The study, titled, "Ours to Own", focuses on the impact that could be made through the development of tidal lagoon projects like that currently being undertaken by TLP in Swansea.
That project -- a 320 MW proposal called the Swansea Bay Tidal Lagoon -- would potentially be the first of other similar projects that might eventually dot Britain's coasts.
According to the report, the domestic market for lagoon turbines and generators equates to about US$21.7 billion, $30.6 billion for turbine housings, and more than $38 billion for combined exports.
"This report captures the hard work of today's industrialists to ensure tidal lagoons are British-engineered, that the manufacturing supply chain is British, and that we seize and own what can be a seventy-billion pound sector for this nation," TLP CEO Mark Shorrock said. "180 years ago, Brunel built the Great Western Railway and we still celebrate that British manufacturing and engineering success today. A rollout of tidal lagoons will be of equally significant scale and will also benefit our country for over a century."
A tender worth $28 million concurrent with the study reflects Shorrock's desire to see Britain maintain its edge at the forefront of tidal lagoon development.
The tender, available for viewing here, calls for the design and construction of a turbine manufacturing and assembly plant, to be located between the Kings and Queens Dock in Swansea Bay. TLP said it the facility will be "future proofed for exponential market growth", with up to 250 jobs to be created upon its completion.
HydroWorld.com reported last February that TLSB had selected a consortium including General Electric and Andritz Hydro as preferred bidder to supply electromechanical equipment for the project. TLSB also selected Atkins Global as client's engineer for the project in August. The developer announced financial services firm Prudential had agreed to become a "cornerstone investor" in the project in October.

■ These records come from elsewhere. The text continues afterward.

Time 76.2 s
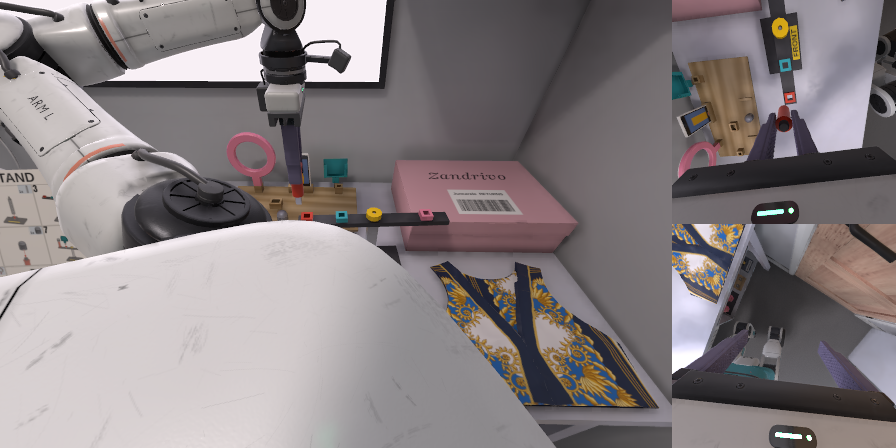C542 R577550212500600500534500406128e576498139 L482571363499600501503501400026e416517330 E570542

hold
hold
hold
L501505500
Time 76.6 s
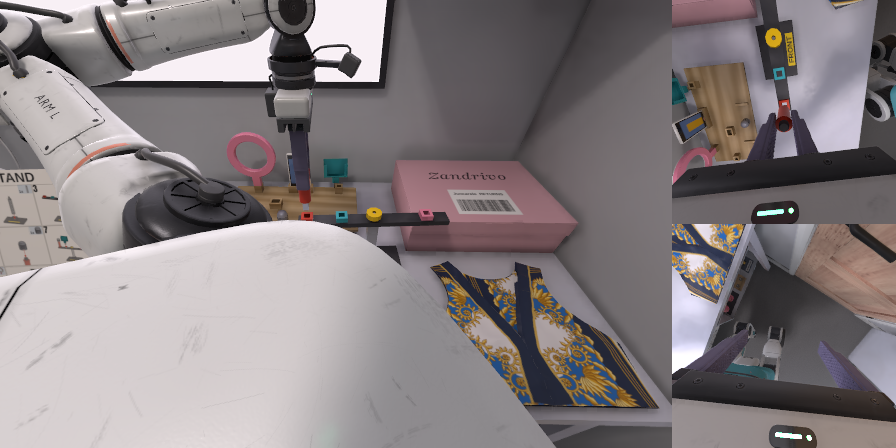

The project was accepted for consideration by the United Kingdom's Planning inspectorate last March, qualifying it as a Nationally Significant Infrastructure Project (NSIP) under the UK's Planning Act of 2008.
TLSB said it will run additional tenders through the summer for the construction of a turbine assembly plant in Wales, and the lagoon's public realm and buildings work.
The project is one specifically recognized in a recent report published by Marine Energy Pembrokeshire as having a strong impact on the Welsh economy.
Commercial operation is scheduled for 2019.